The groom made the difficult decision after his mom went behind the couple’s back and invited the bride’s estranged father to their nuptials.
He won plenty of support after sharing his account of what happened to Reddit, but one expert has urged caution when it comes to uninviting someone from a wedding.
Wedding planning can be both expensive and stressful. In fact, a study commissioned by Stillwhite.com and conducted by OnePoll found that the experience was so overwhelming that around six in 10 couples who married in 2021 seriously considered eloping.
The groom posting to Reddit under the handle Independent_Foot8485 might also be reconsidering his options after what has unfolded in the run-up to his big day.
According to the social media post, while both he and his fiancee are in a good place and looking forward to getting married, his mom’s actions have put a dampener on proceedings.
The bride has not spoken with her father since she was 15 and “even before he hadn’t played an important role in her life” following years of mistreatment.
As a result, the bride had no plans to invite him to the wedding. However his mother, who is a retired psychologist, felt she would benefit from “children-parent reunification.”
Despite stressing to her that the bride’s dad “was not to know anything about my financees life nor would be welcome anywhere near the wedding” during a family dinner, the mom revealed she had contacted and invited him to the wedding.
Her son was furious, telling her it was “inappropriate” and said she had hurt his fiancee “terribly by stepping over the one boundary she ever had.”
Dismayed at her actions, he decided to uninvite his mom from the wedding there and then with the couple leaving soon after. It’s a decision that has left his mom “inconsolable” and desperate to make amends while his family feel his decision has been “too drastic.”
But with his soon-to-be-wife uneasy at the prospect of her dad making an appearance on the big day, the groom appears loath to change his mind.

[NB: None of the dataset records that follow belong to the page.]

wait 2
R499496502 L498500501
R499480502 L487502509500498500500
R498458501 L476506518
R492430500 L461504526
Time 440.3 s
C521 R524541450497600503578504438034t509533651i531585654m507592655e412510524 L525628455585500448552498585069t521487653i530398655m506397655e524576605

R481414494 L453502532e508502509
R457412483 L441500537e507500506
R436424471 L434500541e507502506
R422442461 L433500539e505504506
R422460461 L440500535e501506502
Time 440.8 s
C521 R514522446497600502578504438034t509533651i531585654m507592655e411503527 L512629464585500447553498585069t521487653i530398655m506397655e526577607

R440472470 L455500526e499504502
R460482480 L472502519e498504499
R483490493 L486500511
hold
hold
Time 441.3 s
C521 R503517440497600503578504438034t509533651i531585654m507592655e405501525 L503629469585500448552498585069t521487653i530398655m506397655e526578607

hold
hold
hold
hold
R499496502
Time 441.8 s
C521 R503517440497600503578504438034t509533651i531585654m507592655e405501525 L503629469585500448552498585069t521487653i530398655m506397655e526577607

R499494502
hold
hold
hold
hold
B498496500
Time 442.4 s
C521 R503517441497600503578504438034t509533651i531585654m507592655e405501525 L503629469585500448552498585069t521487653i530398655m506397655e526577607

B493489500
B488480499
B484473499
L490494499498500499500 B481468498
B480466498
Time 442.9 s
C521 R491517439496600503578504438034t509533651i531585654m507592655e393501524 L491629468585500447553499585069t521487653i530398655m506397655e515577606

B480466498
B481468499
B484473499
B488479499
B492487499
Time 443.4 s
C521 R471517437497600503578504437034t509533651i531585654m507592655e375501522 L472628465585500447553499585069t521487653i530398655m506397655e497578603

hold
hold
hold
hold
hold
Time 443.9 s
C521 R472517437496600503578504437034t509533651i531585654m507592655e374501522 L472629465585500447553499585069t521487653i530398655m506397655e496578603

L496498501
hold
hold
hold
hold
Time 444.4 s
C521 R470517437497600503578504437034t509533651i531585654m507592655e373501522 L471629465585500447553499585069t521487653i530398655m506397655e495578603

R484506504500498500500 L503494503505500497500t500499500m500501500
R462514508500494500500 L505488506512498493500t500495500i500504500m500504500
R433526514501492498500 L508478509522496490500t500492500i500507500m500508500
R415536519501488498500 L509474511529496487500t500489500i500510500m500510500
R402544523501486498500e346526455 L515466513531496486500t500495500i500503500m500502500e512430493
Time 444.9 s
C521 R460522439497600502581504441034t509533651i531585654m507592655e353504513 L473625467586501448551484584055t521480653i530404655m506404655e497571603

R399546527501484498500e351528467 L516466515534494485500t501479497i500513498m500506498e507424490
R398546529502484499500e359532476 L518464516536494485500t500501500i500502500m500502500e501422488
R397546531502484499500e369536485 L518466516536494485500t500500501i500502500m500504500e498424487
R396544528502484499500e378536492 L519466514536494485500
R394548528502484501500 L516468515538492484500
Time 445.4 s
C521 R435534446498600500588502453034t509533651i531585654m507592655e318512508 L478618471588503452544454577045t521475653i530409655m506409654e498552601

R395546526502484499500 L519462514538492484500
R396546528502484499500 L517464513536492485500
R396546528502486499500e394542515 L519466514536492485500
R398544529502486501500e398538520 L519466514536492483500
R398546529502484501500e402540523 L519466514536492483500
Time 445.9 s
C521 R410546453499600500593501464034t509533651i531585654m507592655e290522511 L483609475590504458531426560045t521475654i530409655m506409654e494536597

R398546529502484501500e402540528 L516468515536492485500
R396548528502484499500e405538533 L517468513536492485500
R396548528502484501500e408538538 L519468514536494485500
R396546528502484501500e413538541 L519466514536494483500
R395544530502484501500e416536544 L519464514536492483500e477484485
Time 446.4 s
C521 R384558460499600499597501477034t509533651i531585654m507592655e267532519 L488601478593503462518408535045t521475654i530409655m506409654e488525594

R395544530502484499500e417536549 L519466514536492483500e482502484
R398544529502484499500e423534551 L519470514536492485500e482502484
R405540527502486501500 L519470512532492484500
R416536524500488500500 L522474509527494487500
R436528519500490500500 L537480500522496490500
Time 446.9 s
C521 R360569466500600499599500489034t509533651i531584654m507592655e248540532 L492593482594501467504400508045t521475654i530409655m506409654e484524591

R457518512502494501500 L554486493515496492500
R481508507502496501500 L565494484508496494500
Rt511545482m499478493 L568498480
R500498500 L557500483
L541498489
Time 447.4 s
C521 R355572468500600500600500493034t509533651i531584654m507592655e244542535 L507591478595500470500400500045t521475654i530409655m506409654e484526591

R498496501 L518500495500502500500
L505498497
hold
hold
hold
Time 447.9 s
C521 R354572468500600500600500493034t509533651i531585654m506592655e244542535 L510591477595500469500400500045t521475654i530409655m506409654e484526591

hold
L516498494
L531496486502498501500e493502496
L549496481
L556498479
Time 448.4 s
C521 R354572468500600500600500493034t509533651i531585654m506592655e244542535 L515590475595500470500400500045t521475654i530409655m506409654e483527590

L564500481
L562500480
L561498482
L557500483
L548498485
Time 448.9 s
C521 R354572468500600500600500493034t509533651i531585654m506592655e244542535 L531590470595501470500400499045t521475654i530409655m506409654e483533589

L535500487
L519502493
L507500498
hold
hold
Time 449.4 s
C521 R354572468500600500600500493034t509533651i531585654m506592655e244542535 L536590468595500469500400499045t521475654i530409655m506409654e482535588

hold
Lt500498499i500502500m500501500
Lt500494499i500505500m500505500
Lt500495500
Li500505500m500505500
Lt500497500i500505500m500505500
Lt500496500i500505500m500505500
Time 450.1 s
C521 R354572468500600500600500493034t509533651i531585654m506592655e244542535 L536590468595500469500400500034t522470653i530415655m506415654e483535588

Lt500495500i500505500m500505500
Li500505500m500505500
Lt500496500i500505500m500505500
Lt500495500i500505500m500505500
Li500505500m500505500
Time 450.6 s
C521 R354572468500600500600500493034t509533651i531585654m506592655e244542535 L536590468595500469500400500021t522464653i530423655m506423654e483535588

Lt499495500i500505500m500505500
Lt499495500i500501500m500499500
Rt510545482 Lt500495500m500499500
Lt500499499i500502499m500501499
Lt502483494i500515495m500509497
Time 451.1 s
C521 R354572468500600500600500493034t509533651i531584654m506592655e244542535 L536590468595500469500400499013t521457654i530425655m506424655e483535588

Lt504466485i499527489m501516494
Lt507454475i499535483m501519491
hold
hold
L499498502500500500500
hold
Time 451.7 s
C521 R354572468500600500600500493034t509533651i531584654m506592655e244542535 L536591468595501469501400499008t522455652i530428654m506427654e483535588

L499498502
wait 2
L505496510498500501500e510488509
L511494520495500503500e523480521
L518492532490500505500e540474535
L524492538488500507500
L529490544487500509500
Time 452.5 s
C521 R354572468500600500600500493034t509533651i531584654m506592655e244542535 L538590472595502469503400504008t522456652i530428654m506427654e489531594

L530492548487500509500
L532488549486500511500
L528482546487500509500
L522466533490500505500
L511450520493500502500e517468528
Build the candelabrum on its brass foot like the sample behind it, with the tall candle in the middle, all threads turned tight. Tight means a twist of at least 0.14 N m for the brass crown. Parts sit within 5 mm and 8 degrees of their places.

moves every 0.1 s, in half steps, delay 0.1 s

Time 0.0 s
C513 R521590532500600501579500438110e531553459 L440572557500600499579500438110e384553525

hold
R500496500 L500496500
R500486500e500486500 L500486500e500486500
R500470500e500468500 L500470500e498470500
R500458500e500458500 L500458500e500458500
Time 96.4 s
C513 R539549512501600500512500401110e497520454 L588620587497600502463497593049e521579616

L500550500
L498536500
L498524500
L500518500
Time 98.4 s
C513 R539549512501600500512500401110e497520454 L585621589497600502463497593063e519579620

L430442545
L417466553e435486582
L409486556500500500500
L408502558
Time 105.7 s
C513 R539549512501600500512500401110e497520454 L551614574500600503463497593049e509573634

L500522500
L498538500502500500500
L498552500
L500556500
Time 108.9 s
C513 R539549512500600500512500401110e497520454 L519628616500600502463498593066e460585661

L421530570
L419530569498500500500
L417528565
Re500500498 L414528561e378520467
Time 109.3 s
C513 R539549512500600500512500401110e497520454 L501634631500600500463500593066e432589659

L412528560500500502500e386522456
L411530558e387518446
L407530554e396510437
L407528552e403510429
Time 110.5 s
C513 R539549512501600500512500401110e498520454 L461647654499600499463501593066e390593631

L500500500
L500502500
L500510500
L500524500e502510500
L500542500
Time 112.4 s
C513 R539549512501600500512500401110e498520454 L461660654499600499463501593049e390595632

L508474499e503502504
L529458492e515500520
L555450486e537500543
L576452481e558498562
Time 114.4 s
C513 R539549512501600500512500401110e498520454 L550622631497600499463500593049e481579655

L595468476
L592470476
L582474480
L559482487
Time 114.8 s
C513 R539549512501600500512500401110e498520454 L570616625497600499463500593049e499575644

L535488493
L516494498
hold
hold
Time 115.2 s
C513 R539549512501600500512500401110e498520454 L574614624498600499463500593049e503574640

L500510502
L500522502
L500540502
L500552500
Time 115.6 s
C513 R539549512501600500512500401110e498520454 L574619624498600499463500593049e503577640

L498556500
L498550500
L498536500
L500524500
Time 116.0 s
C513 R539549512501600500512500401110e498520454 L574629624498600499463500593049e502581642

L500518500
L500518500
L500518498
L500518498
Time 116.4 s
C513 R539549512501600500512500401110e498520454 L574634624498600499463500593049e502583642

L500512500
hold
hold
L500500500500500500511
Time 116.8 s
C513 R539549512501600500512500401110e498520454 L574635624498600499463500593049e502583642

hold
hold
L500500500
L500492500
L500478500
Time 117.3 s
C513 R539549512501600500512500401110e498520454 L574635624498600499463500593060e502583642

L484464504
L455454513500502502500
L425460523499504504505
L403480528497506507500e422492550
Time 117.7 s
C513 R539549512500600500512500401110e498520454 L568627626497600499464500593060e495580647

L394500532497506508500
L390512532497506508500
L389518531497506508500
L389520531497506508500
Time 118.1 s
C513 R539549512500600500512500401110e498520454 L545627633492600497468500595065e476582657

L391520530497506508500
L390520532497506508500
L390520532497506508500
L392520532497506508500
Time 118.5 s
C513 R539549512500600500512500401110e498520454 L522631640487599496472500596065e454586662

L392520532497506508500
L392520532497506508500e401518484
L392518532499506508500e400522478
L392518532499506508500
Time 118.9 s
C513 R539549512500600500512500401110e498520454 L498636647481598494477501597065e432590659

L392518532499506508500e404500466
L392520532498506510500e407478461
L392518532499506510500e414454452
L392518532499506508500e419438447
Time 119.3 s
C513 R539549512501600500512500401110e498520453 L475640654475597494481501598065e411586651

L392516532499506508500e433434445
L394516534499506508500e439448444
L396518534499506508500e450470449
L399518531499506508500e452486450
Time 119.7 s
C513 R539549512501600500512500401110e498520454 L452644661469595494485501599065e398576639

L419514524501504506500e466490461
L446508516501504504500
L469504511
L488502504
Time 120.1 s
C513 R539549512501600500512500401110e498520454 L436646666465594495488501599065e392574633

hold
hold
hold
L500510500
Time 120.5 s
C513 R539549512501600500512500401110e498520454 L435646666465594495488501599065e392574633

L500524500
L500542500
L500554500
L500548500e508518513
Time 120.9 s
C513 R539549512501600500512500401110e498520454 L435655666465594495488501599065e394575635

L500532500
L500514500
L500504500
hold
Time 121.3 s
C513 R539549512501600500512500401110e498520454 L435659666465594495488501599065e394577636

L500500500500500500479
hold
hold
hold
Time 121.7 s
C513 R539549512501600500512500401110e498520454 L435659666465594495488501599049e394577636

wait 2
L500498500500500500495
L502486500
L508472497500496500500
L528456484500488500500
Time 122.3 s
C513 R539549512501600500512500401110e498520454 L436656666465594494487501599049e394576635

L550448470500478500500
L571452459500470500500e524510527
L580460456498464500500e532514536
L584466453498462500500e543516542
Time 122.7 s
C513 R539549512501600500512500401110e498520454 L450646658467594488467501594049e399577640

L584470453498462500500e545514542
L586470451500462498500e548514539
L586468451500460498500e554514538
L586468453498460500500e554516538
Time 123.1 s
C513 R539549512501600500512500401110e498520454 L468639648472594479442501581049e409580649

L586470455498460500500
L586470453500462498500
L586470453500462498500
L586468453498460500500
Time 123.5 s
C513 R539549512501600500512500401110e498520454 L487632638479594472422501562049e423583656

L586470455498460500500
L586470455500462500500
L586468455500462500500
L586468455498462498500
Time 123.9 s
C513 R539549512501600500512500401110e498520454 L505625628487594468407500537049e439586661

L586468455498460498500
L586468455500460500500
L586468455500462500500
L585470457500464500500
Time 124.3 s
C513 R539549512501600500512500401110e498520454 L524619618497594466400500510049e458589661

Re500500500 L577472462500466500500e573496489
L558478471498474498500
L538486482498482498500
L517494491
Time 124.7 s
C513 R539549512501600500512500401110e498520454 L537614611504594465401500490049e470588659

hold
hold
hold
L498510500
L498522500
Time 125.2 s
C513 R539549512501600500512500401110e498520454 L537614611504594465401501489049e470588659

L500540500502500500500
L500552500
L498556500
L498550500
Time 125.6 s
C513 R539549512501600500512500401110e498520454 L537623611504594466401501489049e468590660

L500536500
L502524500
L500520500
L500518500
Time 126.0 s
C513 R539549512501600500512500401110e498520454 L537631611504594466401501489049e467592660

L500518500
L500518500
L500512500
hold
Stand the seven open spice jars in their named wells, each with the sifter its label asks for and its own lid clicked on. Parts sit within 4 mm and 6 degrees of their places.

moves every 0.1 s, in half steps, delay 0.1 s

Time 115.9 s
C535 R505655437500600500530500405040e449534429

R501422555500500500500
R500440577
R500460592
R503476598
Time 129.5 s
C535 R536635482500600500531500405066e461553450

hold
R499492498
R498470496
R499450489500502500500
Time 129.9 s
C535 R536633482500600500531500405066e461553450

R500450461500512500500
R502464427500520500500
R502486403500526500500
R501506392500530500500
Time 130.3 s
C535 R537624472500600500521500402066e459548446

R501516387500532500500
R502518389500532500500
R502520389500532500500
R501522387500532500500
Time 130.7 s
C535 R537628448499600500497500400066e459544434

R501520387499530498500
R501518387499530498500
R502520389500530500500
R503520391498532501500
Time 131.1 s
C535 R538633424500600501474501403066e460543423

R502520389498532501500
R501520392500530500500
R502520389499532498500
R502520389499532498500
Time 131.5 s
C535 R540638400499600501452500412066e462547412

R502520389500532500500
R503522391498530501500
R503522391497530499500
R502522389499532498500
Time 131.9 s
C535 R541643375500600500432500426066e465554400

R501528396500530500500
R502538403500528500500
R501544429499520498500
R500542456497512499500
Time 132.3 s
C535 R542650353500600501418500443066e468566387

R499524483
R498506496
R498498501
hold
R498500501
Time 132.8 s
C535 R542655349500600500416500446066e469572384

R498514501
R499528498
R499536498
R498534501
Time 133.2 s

However, etiquette writer Karen Cleveland urged caution when it comes to uninviting someone from a wedding. Cleveland told Newsweek: “Uninviting someone to a wedding shouldn’t be taken lightly. It would, I expect, really change the terms of a relationship.”
For Cleveland, clear, honest and respectful communication is key to the process going as well as can be expected. She said: “If someone is considering uninviting a person from their wedding, it should be done with respect and tact, in the most personal means you can—in person, or by phone.”
In the case of this particular Reddit post though, many online felt the groom had been right to act as ruthlessly as he did. “She may be a retired psychologist but she showed the emotional intelligence of soggy bread,” CrystalQueen3000 said. “What a huge violation of your fiancée’s boundaries.”
“That kind of betrayal would be enough for me to consider going no contact with my mum,” StrongBlueBerry5432 added. “It wasn’t just a small mistake or an oversight. It was a deliberate action to trample boundaries and to push an agenda you had made very clear you and your fiancee had no desire to pursue.”
Agreeable-Celery811, meanwhile, suggested they simply elope. “You can tell your mother that she turned the idea of the whole wedding into a nightmare situation for both of you, and that you guys are just going to get married and repair the damage and your sense of safety now,” they wrote.
Newsweek contacted Independent_Foot8485 for comment but could not verify the details.